Stress and the High School Mom
- Wednesday, February 13, 2002
My heart quickened and my palms became sweaty as the appointed hour approached. Ashley stood by me as we watched the time tick away. We grew increasingly nervous. Ashley quietly whispered, "Mom, Im worried." I assured her everything would be fine; there was absolutely nothing to worry about. Meanwhile, my insides were churning.
Ashley then shared all her fears with me. For a moment I chuckled to myself as I thought, "If shes this nervous about a meeting with our Supervising Teacher, I wonder what shell be like when she begins courting." The thought relieved a little of my own stress about the meeting.
In our state were required to have two contacts per quarter with our supervising teacher. Our teacher goes to our church, so it makes it pretty easy to have contact with her. This past Sunday however, she mentioned that she would like to come and see what the older kids are doing.
I began to imagine all kinds of things, from the kids taking four more years to finish their high school studies, to the supervising teacher giving me a look of disgust in reference to the home schooling of my children.
One of the questions I most often ask the Lord is, "Why did you not make me a concrete sequential person?" A concrete sequential person would have everything in order. She would have lovely forms created on her computer. She would have large amounts of paperwork. She would not have sweaty palms at the thought that her supervising teacher was coming for a visit.

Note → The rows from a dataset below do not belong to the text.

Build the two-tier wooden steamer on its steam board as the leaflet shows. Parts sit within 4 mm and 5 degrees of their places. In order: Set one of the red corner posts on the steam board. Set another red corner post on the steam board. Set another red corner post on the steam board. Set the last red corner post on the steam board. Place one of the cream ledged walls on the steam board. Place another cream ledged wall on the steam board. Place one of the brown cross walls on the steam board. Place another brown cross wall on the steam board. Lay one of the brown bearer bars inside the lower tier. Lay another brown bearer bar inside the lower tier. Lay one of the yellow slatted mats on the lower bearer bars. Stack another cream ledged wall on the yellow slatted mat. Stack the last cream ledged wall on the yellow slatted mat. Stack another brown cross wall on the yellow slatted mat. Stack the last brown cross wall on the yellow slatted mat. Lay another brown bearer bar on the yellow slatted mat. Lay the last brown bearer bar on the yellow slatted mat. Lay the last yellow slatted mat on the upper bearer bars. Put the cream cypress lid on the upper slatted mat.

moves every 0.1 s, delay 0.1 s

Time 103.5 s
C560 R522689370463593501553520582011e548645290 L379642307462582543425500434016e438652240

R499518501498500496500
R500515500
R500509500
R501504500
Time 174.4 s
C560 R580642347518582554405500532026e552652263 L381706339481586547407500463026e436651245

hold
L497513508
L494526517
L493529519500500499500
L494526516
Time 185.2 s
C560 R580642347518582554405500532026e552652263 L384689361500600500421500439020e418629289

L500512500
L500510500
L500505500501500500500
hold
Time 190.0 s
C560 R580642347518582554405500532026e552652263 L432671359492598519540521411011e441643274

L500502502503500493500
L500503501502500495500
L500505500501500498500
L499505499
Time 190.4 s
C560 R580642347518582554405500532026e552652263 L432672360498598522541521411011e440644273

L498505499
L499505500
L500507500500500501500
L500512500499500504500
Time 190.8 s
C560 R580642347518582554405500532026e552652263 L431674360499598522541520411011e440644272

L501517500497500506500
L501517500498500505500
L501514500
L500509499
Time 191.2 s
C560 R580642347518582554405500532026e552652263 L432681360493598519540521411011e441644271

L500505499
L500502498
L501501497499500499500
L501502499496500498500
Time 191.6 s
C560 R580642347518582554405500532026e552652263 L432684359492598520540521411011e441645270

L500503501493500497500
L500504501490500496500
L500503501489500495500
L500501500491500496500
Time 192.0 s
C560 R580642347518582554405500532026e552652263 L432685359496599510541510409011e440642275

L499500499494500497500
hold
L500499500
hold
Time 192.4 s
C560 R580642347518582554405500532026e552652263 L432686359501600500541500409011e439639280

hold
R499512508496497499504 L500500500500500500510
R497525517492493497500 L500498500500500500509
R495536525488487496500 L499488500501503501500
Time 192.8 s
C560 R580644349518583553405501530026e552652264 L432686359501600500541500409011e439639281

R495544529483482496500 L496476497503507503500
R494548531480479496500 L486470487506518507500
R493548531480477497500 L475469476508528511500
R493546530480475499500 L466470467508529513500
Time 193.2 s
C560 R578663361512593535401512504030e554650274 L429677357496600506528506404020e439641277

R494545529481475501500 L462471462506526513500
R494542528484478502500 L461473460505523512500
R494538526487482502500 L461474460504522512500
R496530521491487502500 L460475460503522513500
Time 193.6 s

But alas, I am as "random" as they come. Therefore, my palms sweat when the thought of someone checking out my record keeping creeps into my head.
I began searching all my books on home schooling high school kids. I re-read Senior High: A Home Designed Form+U+La by Barbara Shelton. I perused The Guidance Manual for the Christian Home School by The Callihans. And I even purchased Homeschooling the Teen Years by Cafi Cohen.
As I looked through the books, I would often call the older girls to show them a section of the book, or a form that they might be able to use. Then it dawned on me. If one of my goals was to have the older children take ownership of their high school subjects, then they should be reading these books. They seemed to like the idea. Ashley asked one of her most common questions since she had turned fourteen, "Will I get school credit?"
"Of course you will." I responded.
Christi said to me, "Mom, Im a little worried. The only school work Ive been doing is math." I knew that wasnt the case so I sat down with her as we discussed how she spends her time during the day.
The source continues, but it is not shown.